Estimator.R

#' Estimate Causal Effects of Population Treatment Policies Assuming Clustered
#' Interference
#'
#' This function implements the estimators from Barkley et al. (2017) for
#' estimating causal effects \emph{("FX")} of treatment policies from an
#' observational study when \strong{clustered interference} is assumed.
#' Clustered interference is also often known as "partial" interference. For the
#' manuscript introducing the methods in \pkg{clusteredinterference}, see: URL
#' \url{https://arxiv.org/abs/1711.04834}
#'
#'
#' @param data A \code{data.frame} (not a \code{tibble}). Columns of
#'   \code{factor} types are not recommended and will sometimes throw
#'   (defensive) errors.
#' @param formula The \code{formula} defines the different components of the
#'   method.

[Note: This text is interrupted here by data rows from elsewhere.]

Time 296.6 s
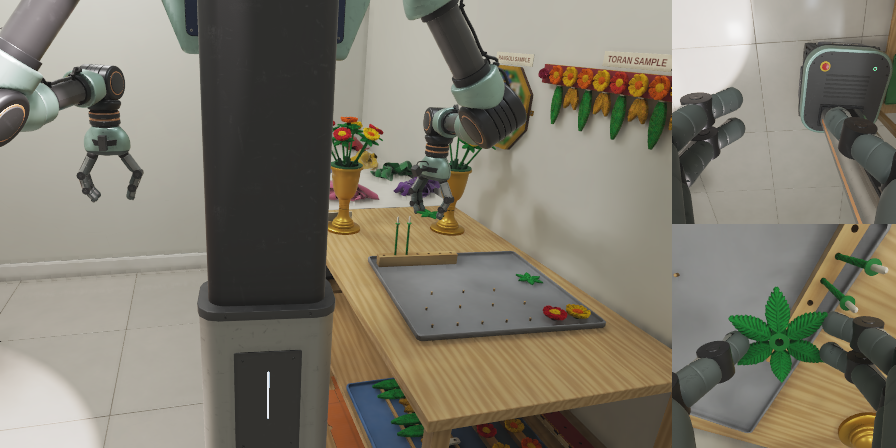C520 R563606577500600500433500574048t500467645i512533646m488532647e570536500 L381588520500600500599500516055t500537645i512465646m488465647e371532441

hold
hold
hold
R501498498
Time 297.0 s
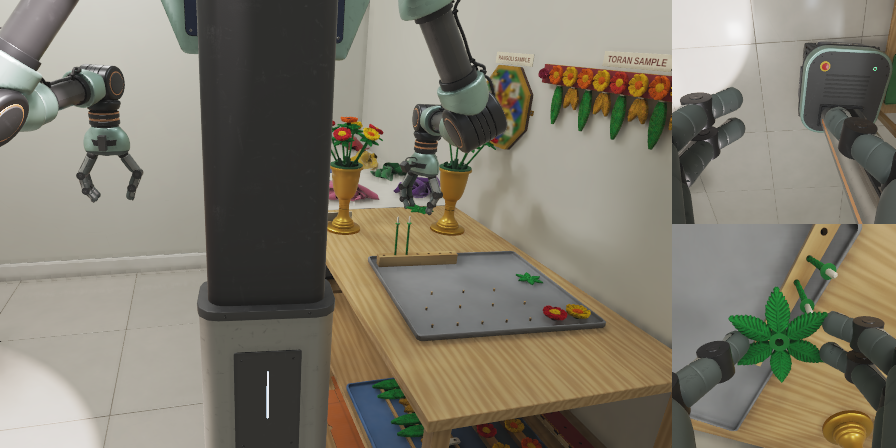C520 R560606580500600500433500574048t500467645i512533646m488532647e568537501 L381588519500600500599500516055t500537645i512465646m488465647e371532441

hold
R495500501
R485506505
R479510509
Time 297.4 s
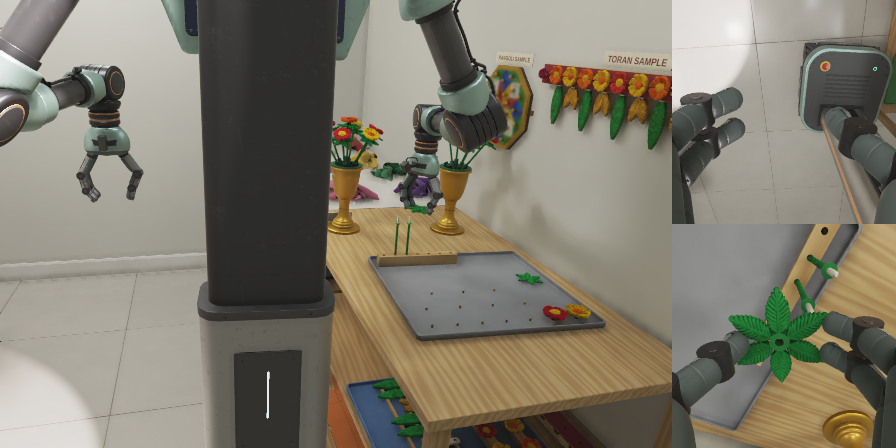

The components are specified by \code{outcome | treatment ~
#'   f(covariates) + (1|cluster_id) | cluster_id}. The middle component is
#'   passed to \code{\link[lme4]{glmer}}, so \code{treatment ~ f(covariates) +
#'   (1|cluster_id)} specifies the model form for the propensity score (i.e.,
#'   treatment) model. See Details.
#' @param alphas A numeric vector for the probabilities corresponding to the
#'   policies of interest. Each entry must be between 0 and 1.

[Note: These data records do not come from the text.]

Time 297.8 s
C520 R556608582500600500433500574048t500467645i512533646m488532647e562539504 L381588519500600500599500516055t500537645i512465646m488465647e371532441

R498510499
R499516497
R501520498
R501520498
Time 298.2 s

#' @param k_samps The maximum number of vectors to evaluate to estimate the
#'   counterfactual probabilities (i.e., \eqn{\omega(A,N,\alpha)}). Setting to 0
#'   avoids approximation at the cost of increased computation time. Recommended
#'   to set <= 5.
#' @param ... The dots argument. The user may supply their own
#'   \code{target_grid} through the dots argument. The \code{target_grid} can be
#'   made through exported function \code{\link{makeTargetGrid}}
#' @param nAGQ This is the number of Adaptive Gaussian Quadrature points used in
#'   the \code{\link[lme4]{glmer}} model fitting computation. Defaults to 2. It
#'   is recommended to use more than 1.
#' @param root_options These are passed to \code{\link[rootSolve]{multiroot}}
#'   function.
#' @param return_matrices A Boolean on whether to return the "bread" and "meat"
#'   matrices in the sandwich variance. Defaults to \code{FALSE}.

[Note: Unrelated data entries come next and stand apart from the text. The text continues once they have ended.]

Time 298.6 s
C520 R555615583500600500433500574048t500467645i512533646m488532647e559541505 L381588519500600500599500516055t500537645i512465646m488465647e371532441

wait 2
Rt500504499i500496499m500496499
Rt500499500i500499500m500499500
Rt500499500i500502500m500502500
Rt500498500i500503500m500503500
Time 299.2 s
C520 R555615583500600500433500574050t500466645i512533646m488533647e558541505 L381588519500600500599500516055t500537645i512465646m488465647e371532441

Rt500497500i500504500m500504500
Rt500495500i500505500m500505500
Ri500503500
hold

#' @param verbose A Boolean on whether to print output to \code{stderr}.
#'   Defaults to FALSE.
#'
#' @details These estimators are based on inverse probability-weighting by the
#'   propensity score for treatment (IPW) to estimate causal effects of
#'   counterfactual policies of interest (i.e., \emph{"policy effects"}) when
#'   clustered interference is assumed. The policies of interest correspond to
#'   counterfactual scenarios in which treatment may be correlated within
#'   clusters.
#'
#'   This method estimates causal contrasts of these policies by estimating the
#'   counterfactual treatment probabilities; taking the correlation structures
#'   into account requires heavy computational resources, so the user should be
#'   patient.
#'
#'   The modeling formula for the propensity score (i.e., treatment) model is
#'   specified via the \code{formula} formal argument. An example of a model
#'   logit-linear fixed effects would be \code{Y | A ~ X1 + X2 + (1 |
#'   cluster_ID) | cluster_ID}. A similar model that also includes an
#'   interaction term is \code{Y | A ~ X1 + X2 + X1:X2 + (1 | cluster_ID) |
#'   cluster_ID}.
#'
#' @author Brian G. Barkley, \email{BarkleyBG@@unc.edu}.
#'
#'   Some of the plumbing functions for estimating the sandwich variance matrix
#'   were adapted from Bradley Saul's
#'   \href{https://cran.r-project.org/package=geex}{\pkg{geex}} package.
#'
#'   Some of the plumbing functions for the logistic mixed model likelihood were
#'   adapted from Bradley Saul's
#'   \href{https://cran.r-project.org/package=inferference}{\pkg{inferference}}
#'   package.
#'
#' @return A \code{list} object including: \enumerate{ \item \code{estimates}: A
#'   tidy \code{data.frame} with columns \code{estimand}, \code{estimate},
#'   \code{var}, \code{se}, \code{LCI} and \code{UCI} for 95\% CI's, and more
#'   information. \item \code{parameters}: An untidy \code{list} of the point
#'   estimates of all (target and nuisance) parameters. \item
#'   \code{variance_matrices}: When \code{return_matrices} is \code{TRUE} this
#'   is a \code{list} object for the "bread" and "meat" matrices in the sandwich
#'   variance calculations for each estimand. Otherwise, it is a \code{list}
#'   object with length 0. \item \code{propensity_scores}: The estimated
#'   propensity scores for each cluster. \item \code{model}: The treatment model
#'   object. \item \code{formula}: The full formula argument provided, after
#'   coercion to a \code{\link[Formula]{Formula}} object}
#'
#' @seealso Please see the main package vignette at
#'   \code{vignette("estimate-policyFX")}. It describes the necessary arguments,
#'   as well as some extra functionality.
#'
#' @references Barkley, B. G., Hudgens, M. G., Clemens, J. D., Ali, M., and
#'   Emch, M. E. (2017). Causal Inference from Observational Studies with
#'   Clustered Interference. \emph{arXiv preprint arXiv:1711.04834}. (URL:
#'   \url{https://arxiv.org/abs/1711.04834}.)
#'
#'   Bradley C Saul and Michael G Hudgens (2017). A Recipe for
#'   \code{inferference}: Start with Causal Inference. Add Interference. Mix
#'   Well with R. \emph{Journal of Statistical Software} \strong{82}(2), pp.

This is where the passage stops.